Why This Feels Different
Earlier AI-for-science systems often handled one slice of the workflow: predict a protein shape, rank molecules, classify cells, or summarize papers. Those are useful tools. But Co-Scientist and Robin aim at the loop itself. That loop is the hearth of science: observe, hypothesize, test, analyze, revise. The scientific method, in its old boots and spectacles, has always depended on testable claims [7].
Other recent work points the same way. Coscientist used GPT-4 with tools and lab automation for chemistry experiments [8]. The Virtual Lab used AI agents to design SARS-CoV-2 nanobodies that were experimentally tested [9]. Survey papers now describe agentic AI for scientific discovery as a fast-growing field, with open problems around evaluation, reliability, and safe deployment [10].
For readers trying to make sense of these reasoning chains, this is where visual maps help. A tool like mapb2.io is not doing the biology for you, bless its sensible little heart, but mapping “paper evidence -> hypothesis -> experiment -> result -> next question” is exactly the kind of thing that keeps a complicated research story from turning into spaghetti.
The Takeaway by the Fire
The charm of this work is not that machines are becoming lone geniuses.
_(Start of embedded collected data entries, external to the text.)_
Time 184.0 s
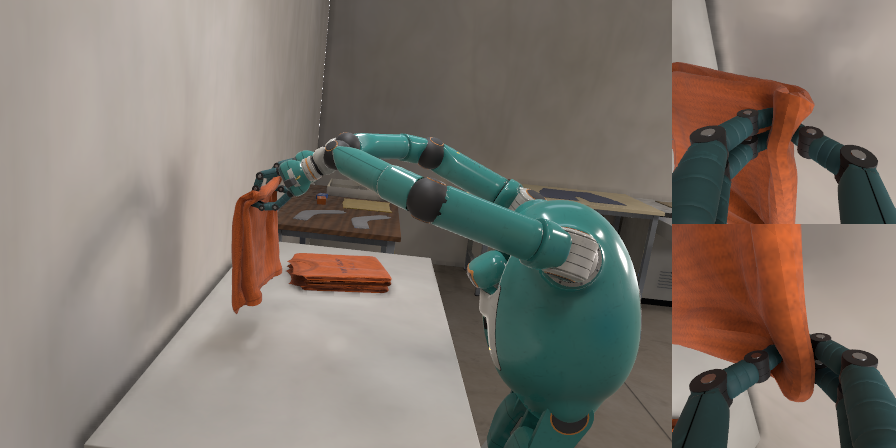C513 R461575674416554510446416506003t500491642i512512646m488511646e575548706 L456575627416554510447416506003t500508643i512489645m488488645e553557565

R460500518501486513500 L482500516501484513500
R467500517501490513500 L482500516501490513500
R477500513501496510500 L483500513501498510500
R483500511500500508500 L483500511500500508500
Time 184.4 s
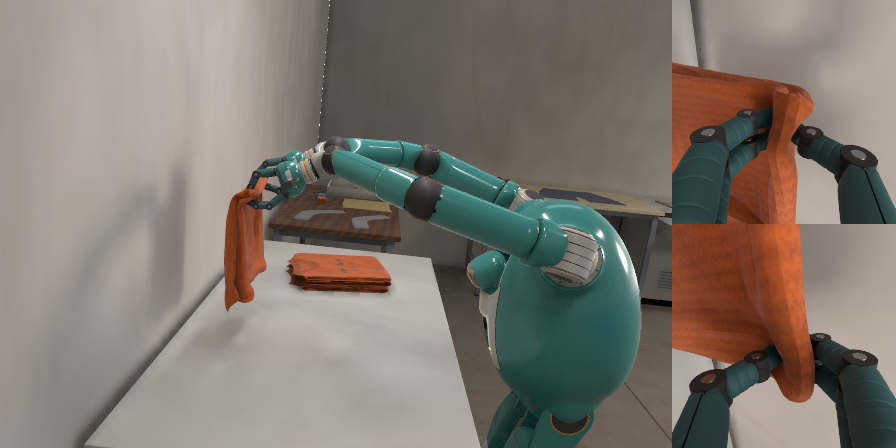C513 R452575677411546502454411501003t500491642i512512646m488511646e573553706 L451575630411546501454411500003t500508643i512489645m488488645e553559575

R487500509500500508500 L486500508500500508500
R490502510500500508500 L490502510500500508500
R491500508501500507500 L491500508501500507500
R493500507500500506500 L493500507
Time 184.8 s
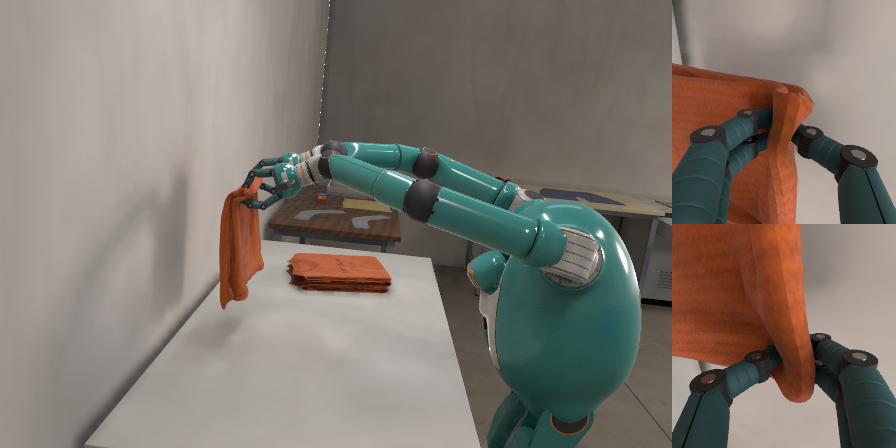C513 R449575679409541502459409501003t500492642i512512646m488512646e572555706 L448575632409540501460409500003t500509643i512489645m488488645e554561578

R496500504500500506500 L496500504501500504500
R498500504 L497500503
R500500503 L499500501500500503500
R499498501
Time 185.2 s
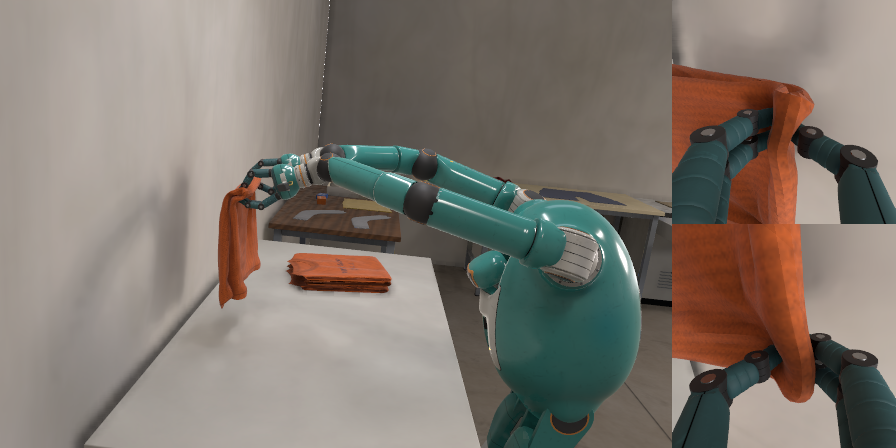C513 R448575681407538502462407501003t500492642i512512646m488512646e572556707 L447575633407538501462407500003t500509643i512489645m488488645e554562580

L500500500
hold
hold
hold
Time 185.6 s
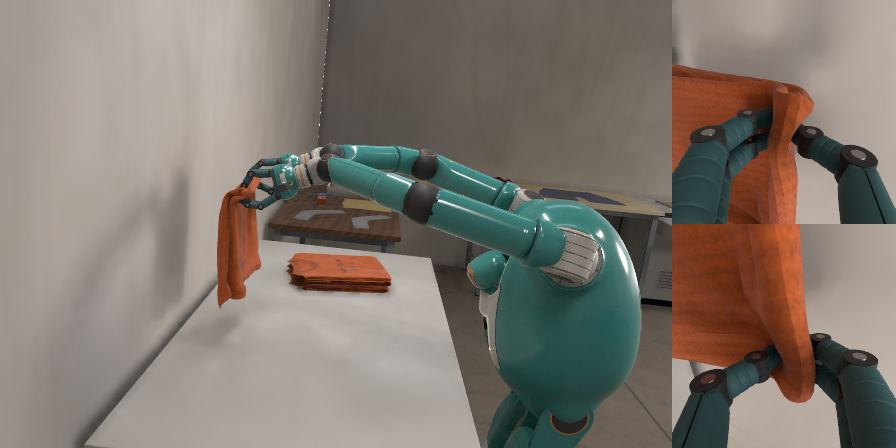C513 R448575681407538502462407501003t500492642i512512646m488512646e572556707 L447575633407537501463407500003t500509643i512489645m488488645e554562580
Science has never really worked that way, no matter how many portraits of solemn men with beards suggest otherwise. The charm is that AI systems might become tireless idea-sorters: reading more than any one person can, proposing testable paths, and helping scientists spend less time wandering the library stacks with a candle.
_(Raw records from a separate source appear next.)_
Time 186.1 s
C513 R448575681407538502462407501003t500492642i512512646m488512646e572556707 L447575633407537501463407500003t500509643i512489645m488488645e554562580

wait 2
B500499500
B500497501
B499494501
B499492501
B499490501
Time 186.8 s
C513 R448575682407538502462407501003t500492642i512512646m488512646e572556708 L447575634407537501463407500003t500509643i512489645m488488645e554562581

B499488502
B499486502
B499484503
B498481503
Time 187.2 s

But the lab bench still outranks the chatbot. If these tools keep producing hypotheses that survive real experiments, they could make early drug discovery less wasteful and help smaller teams explore more ideas. If not, they will still be very fancy autocomplete with a clipboard.
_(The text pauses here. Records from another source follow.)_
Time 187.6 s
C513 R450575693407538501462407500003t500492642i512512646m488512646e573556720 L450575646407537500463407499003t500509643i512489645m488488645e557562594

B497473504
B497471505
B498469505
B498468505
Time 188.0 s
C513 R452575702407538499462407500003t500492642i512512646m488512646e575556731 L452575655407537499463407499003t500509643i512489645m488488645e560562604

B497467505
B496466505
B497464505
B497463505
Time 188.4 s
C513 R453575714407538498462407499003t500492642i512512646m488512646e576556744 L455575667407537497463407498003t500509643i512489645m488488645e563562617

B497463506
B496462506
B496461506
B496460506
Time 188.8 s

Either way, the next time your phone finishes your sentence, give it a wary nod. Its larger cousins are now trying to finish the sentence that begins, “Maybe this disease works like...”
References
-
Elemento, O. “AI systems devise hypotheses and ways to test them.” Nature (2026). DOI: 10.1038/d41586-026-01873-2. PMID: 42380272
-
Gottweis, J. et al. “Accelerating scientific discovery with Co-Scientist.” Nature (2026). DOI: 10.1038/s41586-026-10644-y
-
Ghareeb, A. E. et al. “A multi-agent system for automating scientific discovery.” Nature (2026). DOI: 10.1038/s41586-026-10652-y. arXiv: 2505.13400
-
Ledford, H. “Teams of AI agents boost speed of research.” Nature (2026). DOI: 10.1038/d41586-026-01596-4
-
Oldach, L. & Pratap, A. “AI companies introduce new agent-based tools for scientific discovery.” Chemical & Engineering News (2026).
-
Zhang, X. “Will AI spark a scientific renaissance - or a diffuse monoculture?” Nature (2026). DOI: 10.1038/d41586-026-01954-2
-
“Scientific method.” Wikipedia. https://en.wikipedia.org/wiki/Scientific_method
-
Boiko, D. A., MacKnight, R., Kline, B. & Gomes, G. “Autonomous chemical research with large language models.” Nature 624, 570-578 (2023). DOI: 10.1038/s41586-023-06792-0
-
Swanson, K. et al. “The Virtual Lab of AI agents designs new SARS-CoV-2 nanobodies.” Nature 646, 716-723 (2025). DOI: 10.1038/s41586-025-09442-9
-
Gridach, M. et al. “Agentic AI for Scientific Discovery: A Survey of Progress, Challenges, and Future Directions.” arXiv (2025). arXiv: 2503.08979
Disclaimer: This blog post is a simplified summary of published research for educational purposes. The accompanying illustration is artistic and does not depict actual model architectures, data, or experimental results. Always refer to the original paper for technical details.